If you want to increase your chances of losing weight, reduce your stress level and get adequate sleep. A new Kaiser Permanente (Oregon, USA) study found that people trying to lose at least 10 pounds were more likely to reach that goal if they had lower stress levels and slept more than six hours but not more than eight hours a night.  Nearly 500 participants from Kaiser Permanente in Oregon and Washington took part in the study, which measured whether sleep, stress, depression, television viewing, and computer screen time were correlated with weight loss.  During the study’s first phase, all participants attended weekly meetings at which they were weighed and advised to reduce calorie intake by 500 calories per day, adopt a low-fat, low-sugar diet with lots of fruits and vegetables, increase physical activity to 180 minutes a week, and keep daily food records. People who kept more food records and attended more meetings were more likely to lose weight during this phase of the trial. Participants also were asked to report levels of insomnia, stress and depression, and to record how much time they slept and spent watching television or using a computer. The research team found that sleep and stress levels were good predictors of weight loss, but depression and screen time were not.

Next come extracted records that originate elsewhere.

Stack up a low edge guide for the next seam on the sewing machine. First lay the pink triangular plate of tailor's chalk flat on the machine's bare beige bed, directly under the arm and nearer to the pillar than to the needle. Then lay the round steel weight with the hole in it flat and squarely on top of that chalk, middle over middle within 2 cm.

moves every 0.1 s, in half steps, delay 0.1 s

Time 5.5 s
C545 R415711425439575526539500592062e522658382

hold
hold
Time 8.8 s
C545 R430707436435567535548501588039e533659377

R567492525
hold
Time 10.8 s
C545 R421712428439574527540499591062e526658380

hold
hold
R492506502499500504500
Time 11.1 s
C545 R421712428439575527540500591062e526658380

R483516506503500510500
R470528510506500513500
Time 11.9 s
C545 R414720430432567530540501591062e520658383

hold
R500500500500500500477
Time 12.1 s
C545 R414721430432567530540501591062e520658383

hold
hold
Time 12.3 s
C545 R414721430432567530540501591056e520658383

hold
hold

People with the lowest stress levels who also got more than six hours, but not more than eight hours, of sleep were most likely to lose at least 10 pounds. In fact, nearly three-quarters of this group moved on to the second phase of the trial, and were twice as likely to be successful as those who reported the highest stress levels and got six or fewer hours of sleep per night.

C R Elder, C M Gullion, K L Funk, L L DeBar, N M Lindberg, V J Stevens. “Impact of sleep, screen time, depression and stress on weight change in the intensive weight loss phase of the LIFE study.”  International Journal of Obesity, 29 March 2011.